I took this for a test drive, and had some comments.on the user visible parts.
The hints you add end in a new line, which then gives two new lines once they are emitted. This is contrary to how other HINTs are formatted.
Other HINTs are complete sentences (start with a capital letter, end with a period).
But I think these belong as CONTEXT or as DETAIL, not as HINT. The messages are giving me details about where (which column) the error occured, they aren't giving suggestions to me about what to do about it.
Cheers,
Jeff
Jeff Janes <jeff.janes@gmail.com> writes: > The hints you add end in a new line, which then gives two new lines once > they are emitted. This is contrary to how other HINTs are formatted. > Other HINTs are complete sentences (start with a capital letter, end with a > period). > But I think these belong as CONTEXT or as DETAIL, not as HINT. The > messages are giving me details about where (which column) the error > occured, they aren't giving suggestions to me about what to do about it. We have specific style guidelines about this: http://www.postgresql.org/docs/devel/static/error-message-reporting.html http://www.postgresql.org/docs/devel/static/error-style-guide.html regards, tom lane
On Wed, Aug 19, 2015 at 11:31 PM, Jeff Janes <jeff.janes@gmail.com> wrote:
I took this for a test drive, and had some comments.on the user visible parts.[...]But I think these belong as CONTEXT or as DETAIL, not as HINT. The messages are giving me details about where (which column) the error occurred, they aren't giving suggestions to me about what to do about it.
Hi Jeff,
Somehow my email never went through. So thank you for the test drive, I've tried to update my patch (that you will find attached) to reflect what you said (DETAIL instead of HINT).

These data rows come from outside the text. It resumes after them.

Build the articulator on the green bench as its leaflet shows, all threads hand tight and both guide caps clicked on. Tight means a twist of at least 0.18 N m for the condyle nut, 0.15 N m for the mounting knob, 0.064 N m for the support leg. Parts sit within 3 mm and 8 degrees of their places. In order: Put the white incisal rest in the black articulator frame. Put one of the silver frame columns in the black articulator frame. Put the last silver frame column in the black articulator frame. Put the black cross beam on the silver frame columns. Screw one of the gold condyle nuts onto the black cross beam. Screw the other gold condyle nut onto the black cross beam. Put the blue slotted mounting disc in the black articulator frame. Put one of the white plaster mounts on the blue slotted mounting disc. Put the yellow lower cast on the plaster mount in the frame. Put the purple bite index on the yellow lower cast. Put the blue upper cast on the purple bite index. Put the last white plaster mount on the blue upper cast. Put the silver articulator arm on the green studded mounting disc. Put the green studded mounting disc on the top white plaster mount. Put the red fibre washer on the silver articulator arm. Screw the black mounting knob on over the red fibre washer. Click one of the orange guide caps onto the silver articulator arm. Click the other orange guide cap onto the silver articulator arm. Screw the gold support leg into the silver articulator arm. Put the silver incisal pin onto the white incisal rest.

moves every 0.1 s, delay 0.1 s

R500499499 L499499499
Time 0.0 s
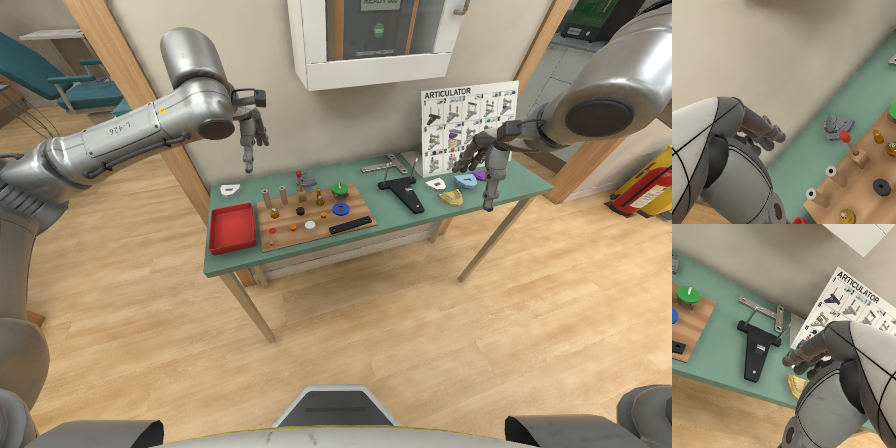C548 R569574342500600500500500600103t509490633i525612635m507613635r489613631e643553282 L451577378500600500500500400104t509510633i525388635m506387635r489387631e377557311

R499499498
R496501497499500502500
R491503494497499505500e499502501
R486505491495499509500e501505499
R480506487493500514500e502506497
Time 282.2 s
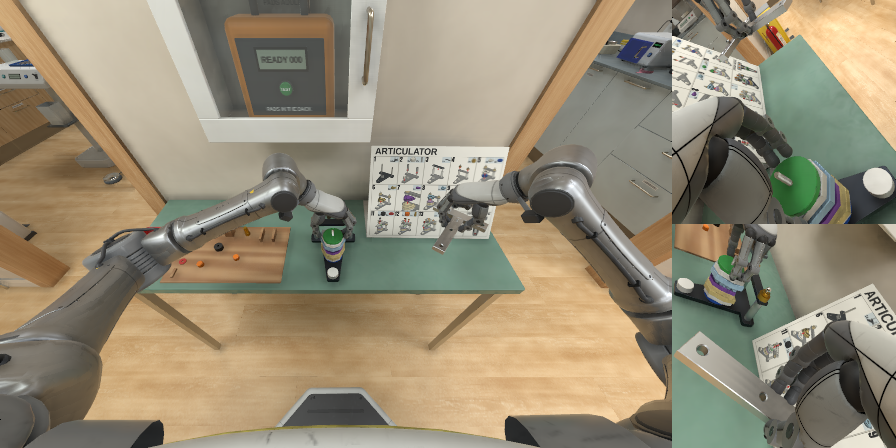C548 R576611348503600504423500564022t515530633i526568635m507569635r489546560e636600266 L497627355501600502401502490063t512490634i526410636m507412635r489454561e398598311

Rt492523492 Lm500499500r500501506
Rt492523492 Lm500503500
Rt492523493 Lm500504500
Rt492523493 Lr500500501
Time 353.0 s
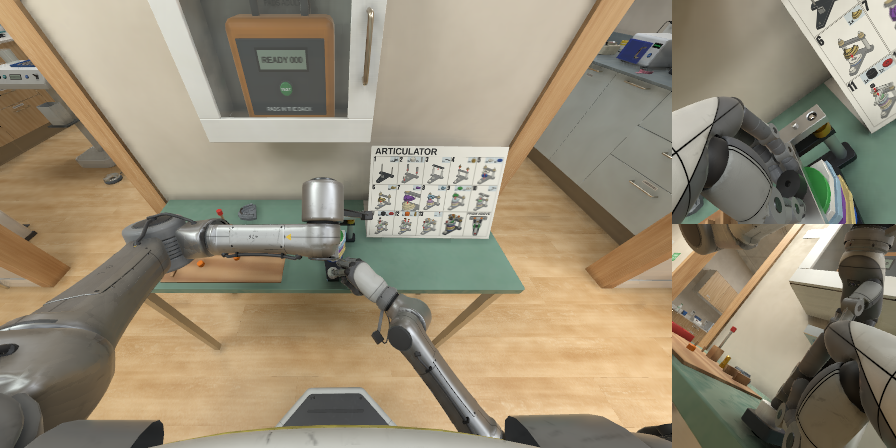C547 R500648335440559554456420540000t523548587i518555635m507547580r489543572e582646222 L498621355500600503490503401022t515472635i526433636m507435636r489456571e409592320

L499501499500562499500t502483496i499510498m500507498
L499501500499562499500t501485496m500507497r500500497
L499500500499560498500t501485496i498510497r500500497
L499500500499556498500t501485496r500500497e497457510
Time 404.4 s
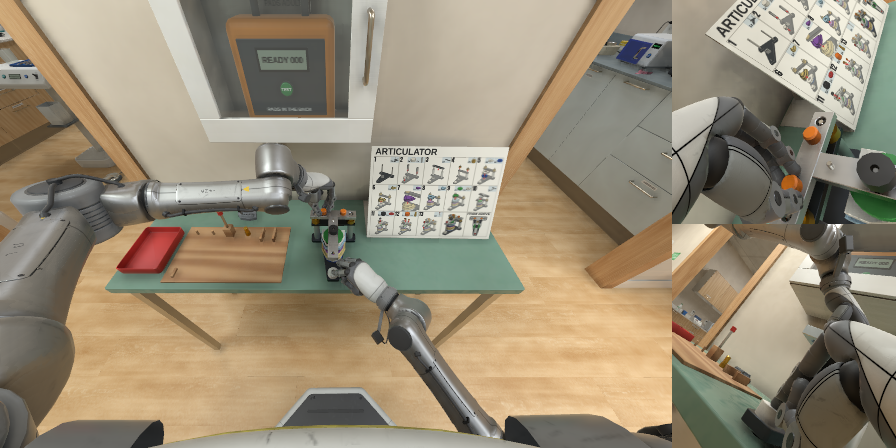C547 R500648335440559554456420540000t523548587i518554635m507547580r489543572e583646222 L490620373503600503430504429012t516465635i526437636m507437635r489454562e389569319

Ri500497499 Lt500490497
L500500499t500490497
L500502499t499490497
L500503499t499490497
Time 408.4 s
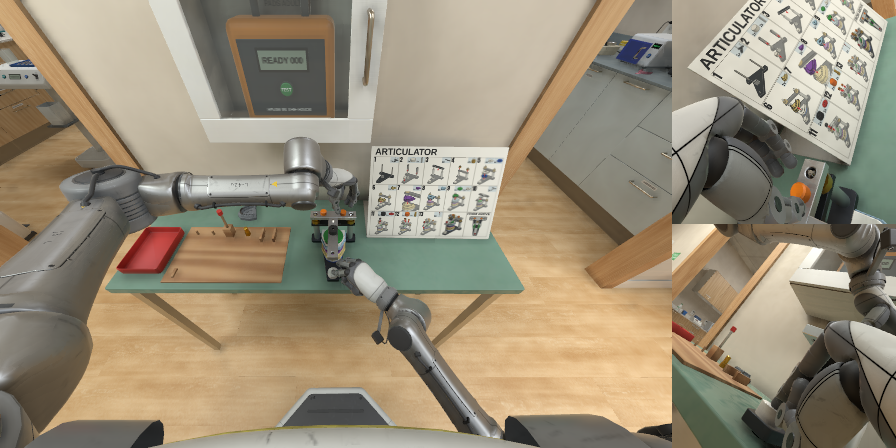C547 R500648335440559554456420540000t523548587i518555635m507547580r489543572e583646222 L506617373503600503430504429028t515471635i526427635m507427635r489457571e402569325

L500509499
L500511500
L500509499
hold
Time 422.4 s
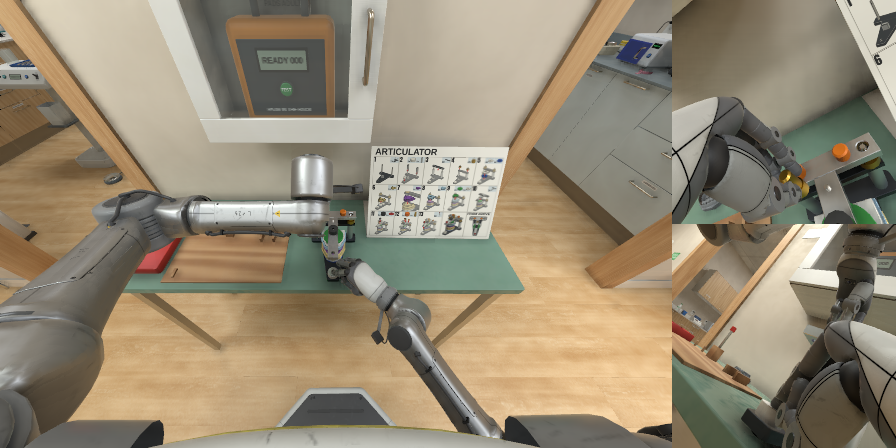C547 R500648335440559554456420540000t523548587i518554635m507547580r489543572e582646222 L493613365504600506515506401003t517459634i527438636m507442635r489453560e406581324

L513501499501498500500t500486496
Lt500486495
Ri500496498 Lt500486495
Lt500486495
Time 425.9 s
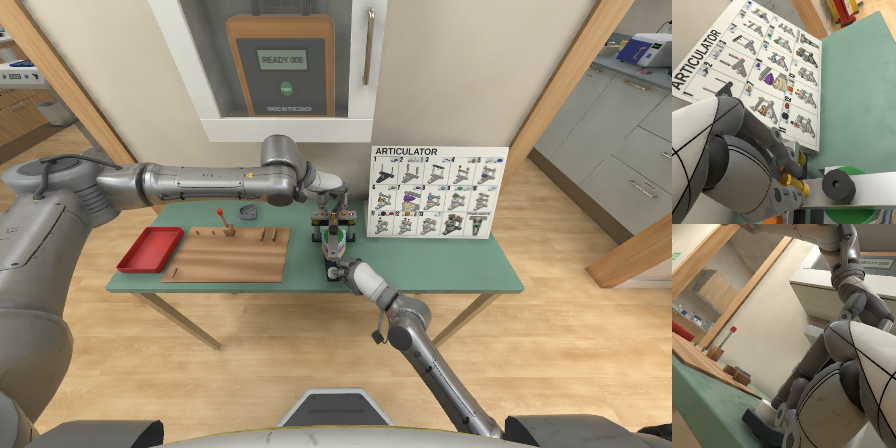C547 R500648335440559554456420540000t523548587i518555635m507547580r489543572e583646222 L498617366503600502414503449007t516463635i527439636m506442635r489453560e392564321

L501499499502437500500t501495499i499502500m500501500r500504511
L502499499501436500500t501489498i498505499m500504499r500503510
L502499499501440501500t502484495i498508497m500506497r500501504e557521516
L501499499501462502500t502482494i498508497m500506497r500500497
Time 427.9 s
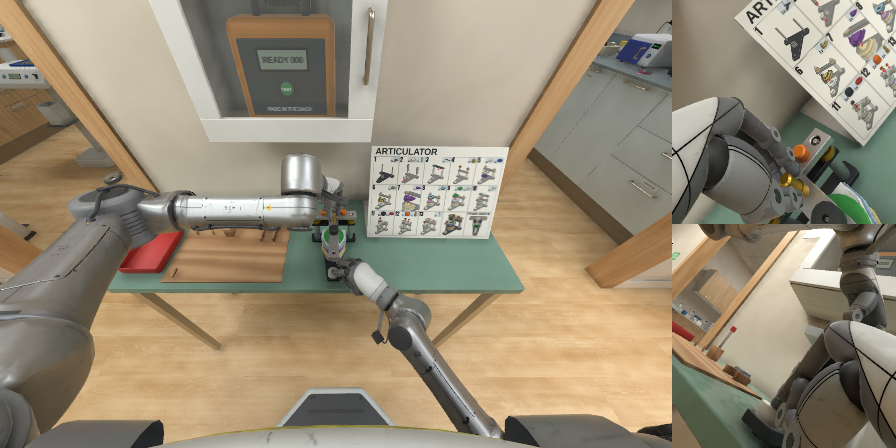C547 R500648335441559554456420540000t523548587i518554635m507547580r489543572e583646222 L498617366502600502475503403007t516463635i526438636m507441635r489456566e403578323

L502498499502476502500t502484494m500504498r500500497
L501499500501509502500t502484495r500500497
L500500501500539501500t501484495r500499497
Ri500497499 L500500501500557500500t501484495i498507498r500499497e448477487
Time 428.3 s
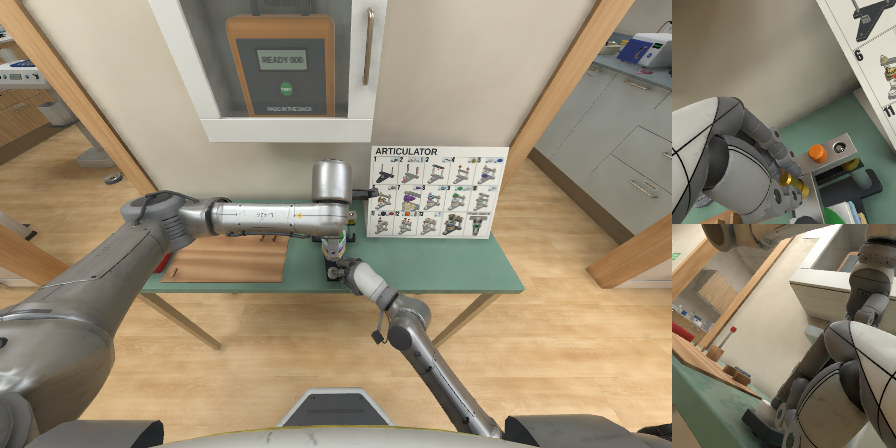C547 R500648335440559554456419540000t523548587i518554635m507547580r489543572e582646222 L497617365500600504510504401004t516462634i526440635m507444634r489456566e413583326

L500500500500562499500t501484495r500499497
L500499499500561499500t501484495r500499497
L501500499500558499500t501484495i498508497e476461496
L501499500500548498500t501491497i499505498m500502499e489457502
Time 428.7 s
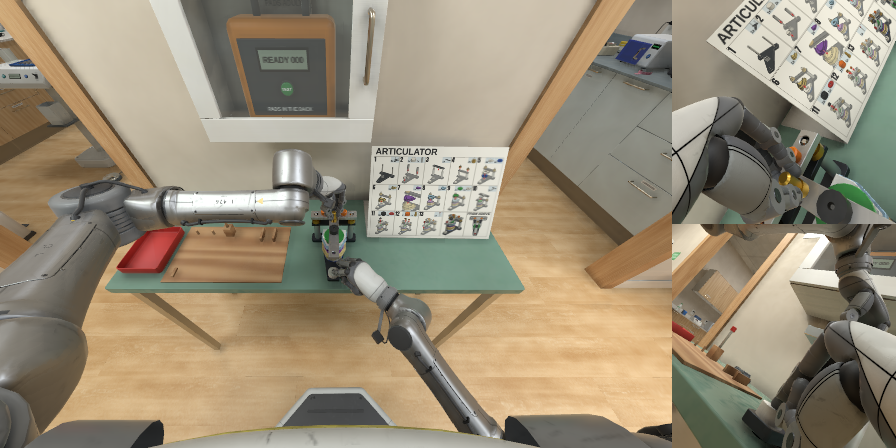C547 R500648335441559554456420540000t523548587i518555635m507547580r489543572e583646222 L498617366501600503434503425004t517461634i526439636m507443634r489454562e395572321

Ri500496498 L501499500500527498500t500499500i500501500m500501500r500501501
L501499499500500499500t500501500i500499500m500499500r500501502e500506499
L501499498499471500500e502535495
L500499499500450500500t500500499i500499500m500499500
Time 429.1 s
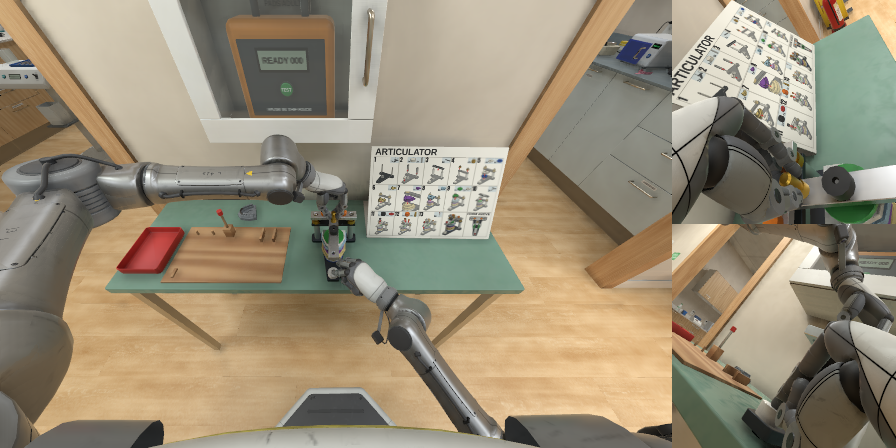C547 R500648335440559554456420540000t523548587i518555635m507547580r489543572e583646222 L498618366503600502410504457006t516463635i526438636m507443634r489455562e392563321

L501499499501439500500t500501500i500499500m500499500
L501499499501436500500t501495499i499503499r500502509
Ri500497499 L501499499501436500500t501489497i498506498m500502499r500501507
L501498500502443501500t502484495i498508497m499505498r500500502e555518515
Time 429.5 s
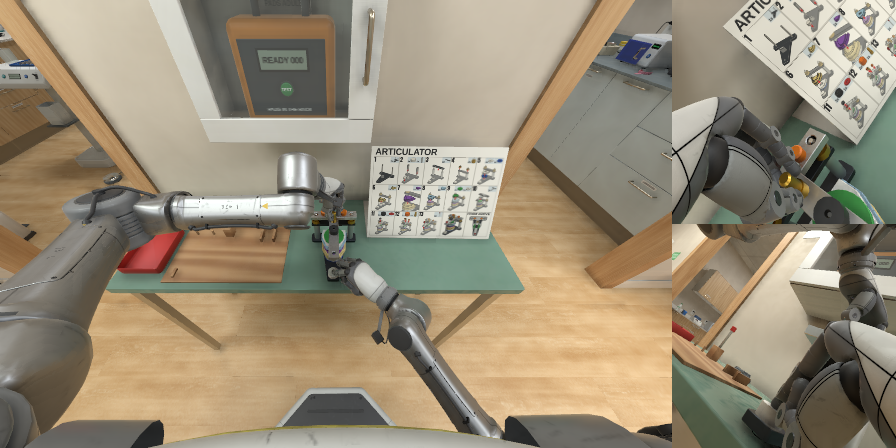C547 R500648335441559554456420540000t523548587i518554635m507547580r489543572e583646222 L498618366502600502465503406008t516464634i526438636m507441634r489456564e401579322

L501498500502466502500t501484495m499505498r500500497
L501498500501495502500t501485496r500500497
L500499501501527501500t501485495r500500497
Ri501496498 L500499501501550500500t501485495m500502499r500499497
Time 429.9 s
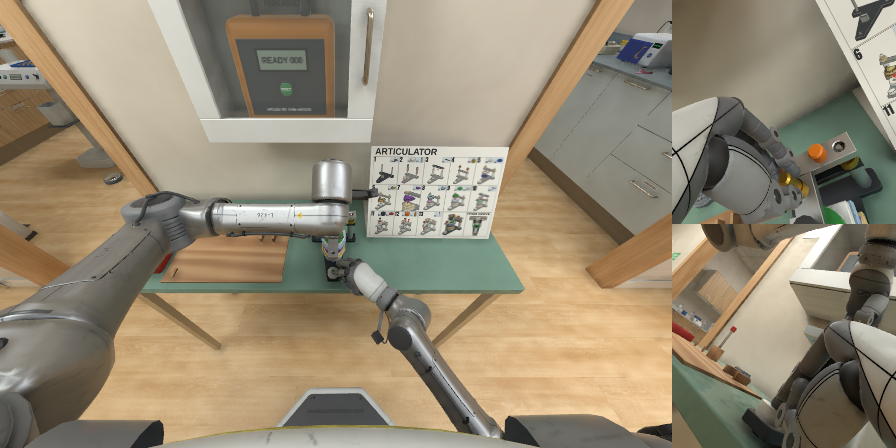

Thanks Tom for pointing me at the docs, I clearly wasn't respecting the guidelines.
Cheers,
Franck
Attachment
Franck Verrot wrote: > On Wed, Aug 19, 2015 at 11:31 PM, Jeff Janes <jeff.janes@gmail.com> wrote: > > > > I took this for a test drive, and had some comments.on the user visible > > parts. > > [...] > > But I think these belong as CONTEXT or as DETAIL, not as HINT. The > > messages are giving me details about where (which column) the error > > occurred, they aren't giving suggestions to me about what to do about it. > > > > Hi Jeff, > > Somehow my email never went through. So thank you for the test drive, I've > tried to update my patch (that you will find attached) to reflect what you > said (DETAIL instead of HINT). I think you need errcontext(), not errdetail(). The most important difference is that you can have multiple CONTEXT lines but only one DETAIL; I think if you attach a second errdetail(), the first one is overwritten. -- Álvaro Herrera http://www.2ndQuadrant.com/ PostgreSQL Development, 24x7 Support, Remote DBA, Training & Services
On Tue, Sep 15, 2015 at 7:12 AM, Alvaro Herrera <alvherre@2ndquadrant.com> wrote:
I think you need errcontext(), not errdetail(). The most important
difference is that you can have multiple CONTEXT lines but only one
DETAIL; I think if you attach a second errdetail(), the first one is
overwritten.
Indeed, the first errdetail() will be overwritten. Here's another try.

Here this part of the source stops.